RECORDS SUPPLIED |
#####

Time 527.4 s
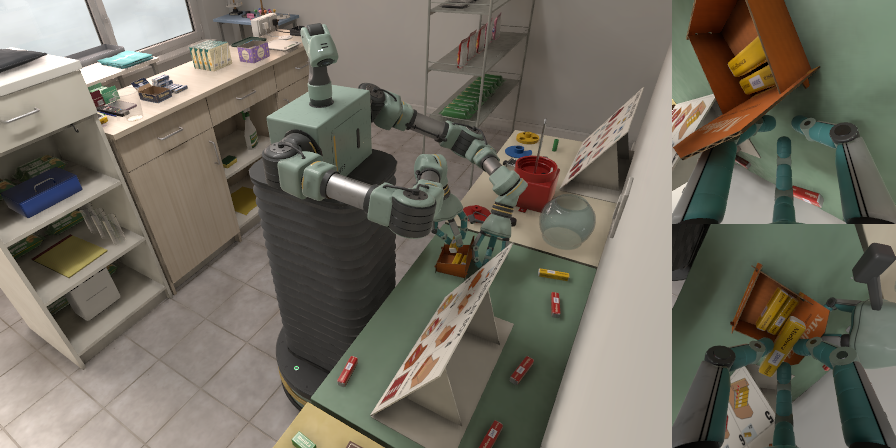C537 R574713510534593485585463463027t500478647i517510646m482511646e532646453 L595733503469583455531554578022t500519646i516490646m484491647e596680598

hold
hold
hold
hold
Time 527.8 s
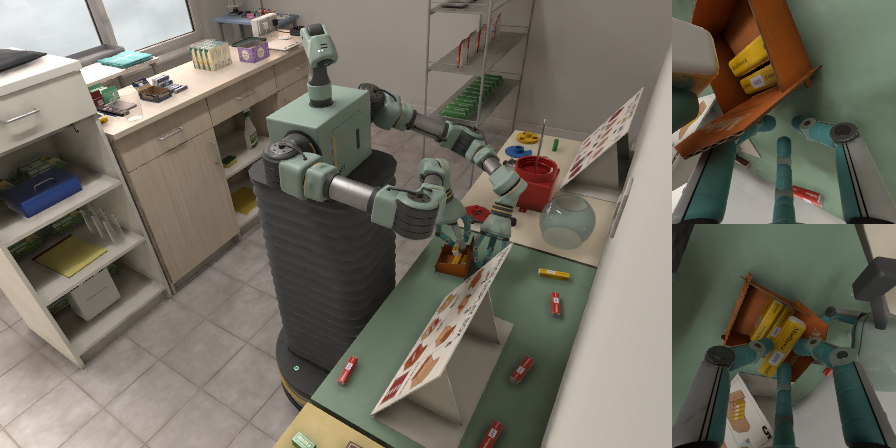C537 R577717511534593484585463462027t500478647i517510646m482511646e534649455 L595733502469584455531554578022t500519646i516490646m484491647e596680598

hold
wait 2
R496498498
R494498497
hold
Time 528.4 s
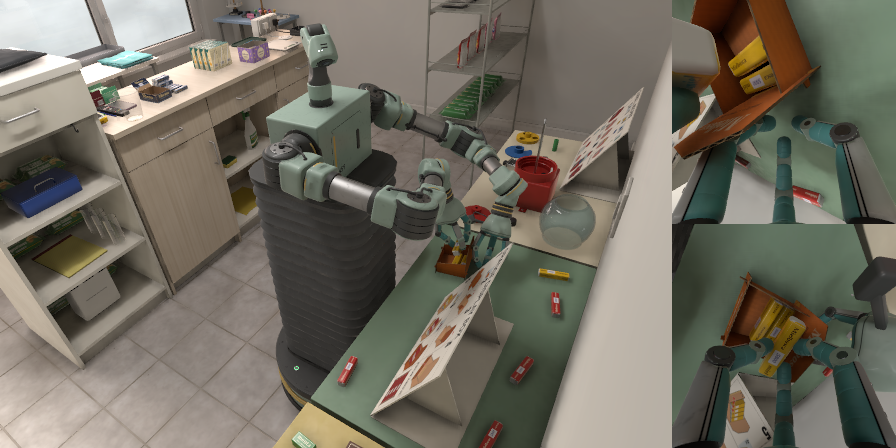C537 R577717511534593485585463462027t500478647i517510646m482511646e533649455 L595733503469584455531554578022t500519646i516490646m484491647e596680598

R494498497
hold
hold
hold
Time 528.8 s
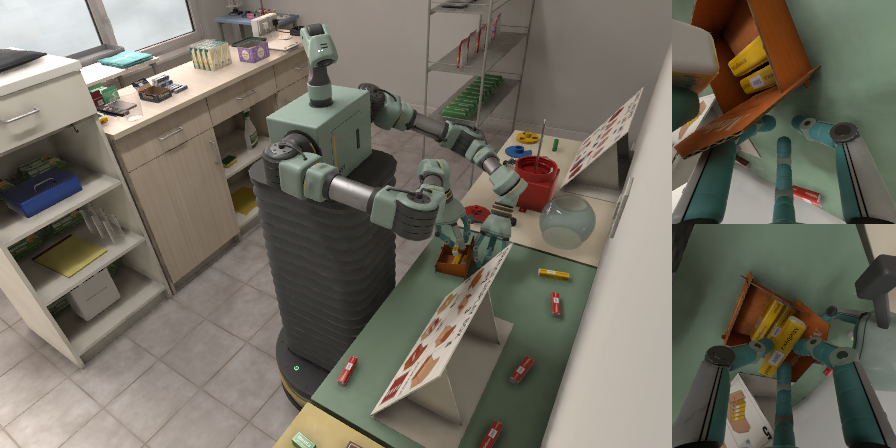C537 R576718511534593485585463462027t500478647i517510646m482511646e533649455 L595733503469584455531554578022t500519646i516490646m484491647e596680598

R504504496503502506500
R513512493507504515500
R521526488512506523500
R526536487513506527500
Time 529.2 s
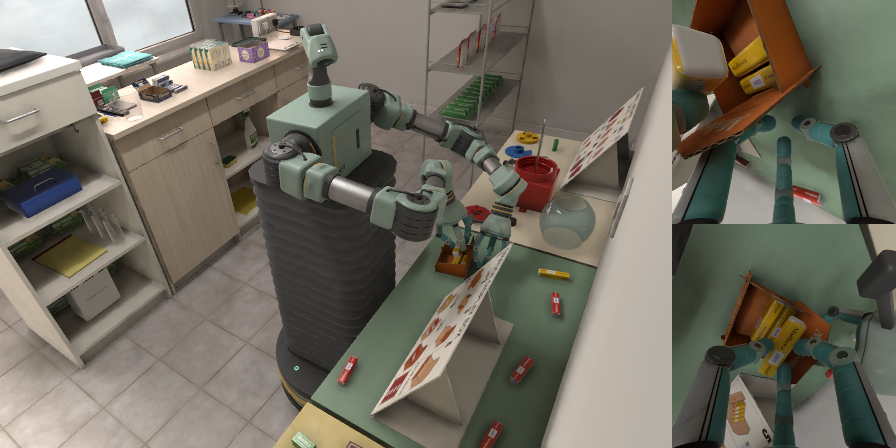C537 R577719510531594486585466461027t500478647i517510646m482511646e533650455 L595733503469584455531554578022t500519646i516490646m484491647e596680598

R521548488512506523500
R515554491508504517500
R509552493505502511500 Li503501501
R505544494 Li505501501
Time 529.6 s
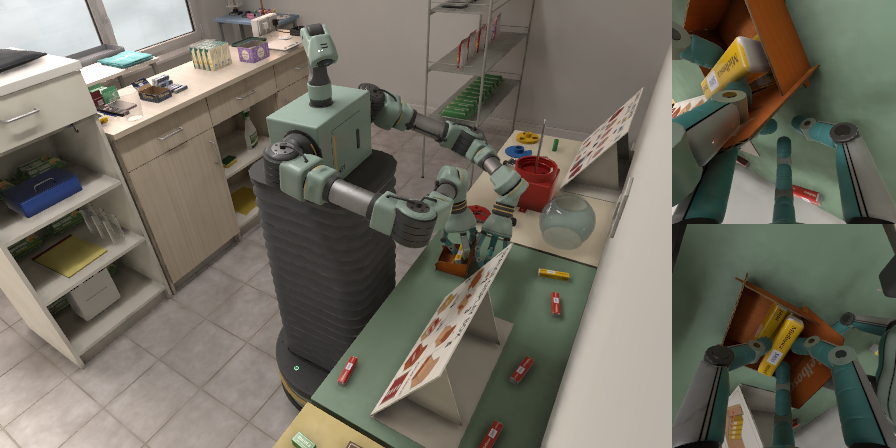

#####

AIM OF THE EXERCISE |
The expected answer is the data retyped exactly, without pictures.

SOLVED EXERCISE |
Time 527.4 s
C537 R574713510534593485585463463027t500478647i517510646m482511646e532646453 L595733503469583455531554578022t500519646i516490646m484491647e596680598

hold
hold
hold
hold
Time 527.8 s
C537 R577717511534593484585463462027t500478647i517510646m482511646e534649455 L595733502469584455531554578022t500519646i516490646m484491647e596680598

hold
wait 2
R496498498
R494498497
hold
Time 528.4 s
C537 R577717511534593485585463462027t500478647i517510646m482511646e533649455 L595733503469584455531554578022t500519646i516490646m484491647e596680598

R494498497
hold
hold
hold
Time 528.8 s
C537 R576718511534593485585463462027t500478647i517510646m482511646e533649455 L595733503469584455531554578022t500519646i516490646m484491647e596680598

R504504496503502506500
R513512493507504515500
R521526488512506523500
R526536487513506527500
Time 529.2 s
C537 R577719510531594486585466461027t500478647i517510646m482511646e533650455 L595733503469584455531554578022t500519646i516490646m484491647e596680598

R521548488512506523500
R515554491508504517500
R509552493505502511500 Li503501501
R505544494 Li505501501
Time 529.6 s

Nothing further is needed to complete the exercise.